You can measure your body fat in any number of ways, but the most common tool is skin-fold calipers. You can buy your own or get tested at your local gym. However, the results are only as good as the tester. The test requires someone else to determine the thickness of skin folds at various sites on your body. The measurements are then plugged into an equation to determine your body fat percentage. But there are more than 100 different calculations to choose from. Make sure that your tester is using the most accurate equation, or you may come up with a result that is completely misleading.
The gold standard for measuring body fat percentage is the DEXA scan, which many doctors like me can perform right in their office. A DEXA scan also tells how many grams of muscle tissue you have, so it can track gains in muscle mass resulting from your fat-loss/muscle-building program.
Body fat of more than 25 percent puts men in the obese, high-health-risk category. As a general rule, I believe that no man at any age should have greater than 15 percent body fat if he wants to remain optimally fit and healthy. At age 72, I work very hard at keeping my body fat below 10 percent, and at this percentage, I feel the best, have far greater energy, move better, think better, look my best, and have the lowest risk for disease.
ONE PHOTO IS ALL IT TAKES

 

My best motivator during my transformation was my “before” photo that I sent to the Body-for-LIFE competition. Every time I didn’t feel like dieting or exercising, I would just look at that photo of myself on my boat and remember how much I didn’t want to be that man anymore. So take a photo of yourself today, keep it in your cell phone or in your wallet, and look at it often. For the most honest assessment, take the picture wearing a Speedo: It’s probably the only time you will ever wear one.

 

 

Track What You Eat
Your genetics do set the lower limits for your desirable and achievable weight, but the decisions you make regarding your food and exercise are what will ultimately affect your weight loss.
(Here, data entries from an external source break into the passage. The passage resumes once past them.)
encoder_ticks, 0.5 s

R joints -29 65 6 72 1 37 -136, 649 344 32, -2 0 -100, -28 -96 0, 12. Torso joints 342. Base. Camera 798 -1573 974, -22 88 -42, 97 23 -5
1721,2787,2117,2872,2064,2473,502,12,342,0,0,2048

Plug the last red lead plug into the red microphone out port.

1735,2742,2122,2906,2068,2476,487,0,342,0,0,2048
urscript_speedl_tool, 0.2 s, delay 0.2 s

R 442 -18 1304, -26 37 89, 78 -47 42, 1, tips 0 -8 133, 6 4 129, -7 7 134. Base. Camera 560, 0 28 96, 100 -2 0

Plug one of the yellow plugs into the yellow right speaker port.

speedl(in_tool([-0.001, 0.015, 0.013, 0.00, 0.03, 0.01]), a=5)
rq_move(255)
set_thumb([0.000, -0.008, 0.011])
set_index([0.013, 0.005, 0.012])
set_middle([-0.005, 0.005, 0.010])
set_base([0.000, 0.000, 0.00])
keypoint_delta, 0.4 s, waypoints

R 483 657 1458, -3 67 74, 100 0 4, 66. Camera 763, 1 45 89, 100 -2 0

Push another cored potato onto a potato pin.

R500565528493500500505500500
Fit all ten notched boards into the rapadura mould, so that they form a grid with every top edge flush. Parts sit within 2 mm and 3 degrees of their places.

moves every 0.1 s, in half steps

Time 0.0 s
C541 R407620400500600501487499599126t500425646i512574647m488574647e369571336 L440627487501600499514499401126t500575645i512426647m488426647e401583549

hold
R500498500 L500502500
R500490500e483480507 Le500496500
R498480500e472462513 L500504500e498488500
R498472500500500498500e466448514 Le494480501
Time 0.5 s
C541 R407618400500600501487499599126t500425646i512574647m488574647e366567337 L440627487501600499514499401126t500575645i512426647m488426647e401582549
The first step in losing body fat is keeping an accurate account of what you eat every day. For one week, record in the food journal I’ve provided in Chapter 8 every little bite and gulp and calculate the number of calories you consume every day, by working off the calorie information on food packages. The caloric value of fresh foods, such as fruits and vegetables, and proteins are readily available on several diet and nutrition websites like mine, www.DrLife.com. At the end of one week, total up the calories you have eaten and divide by 7 to get your average daily caloric intake. This number gives you the precise number of calories you need on a daily basis to maintain your present weight.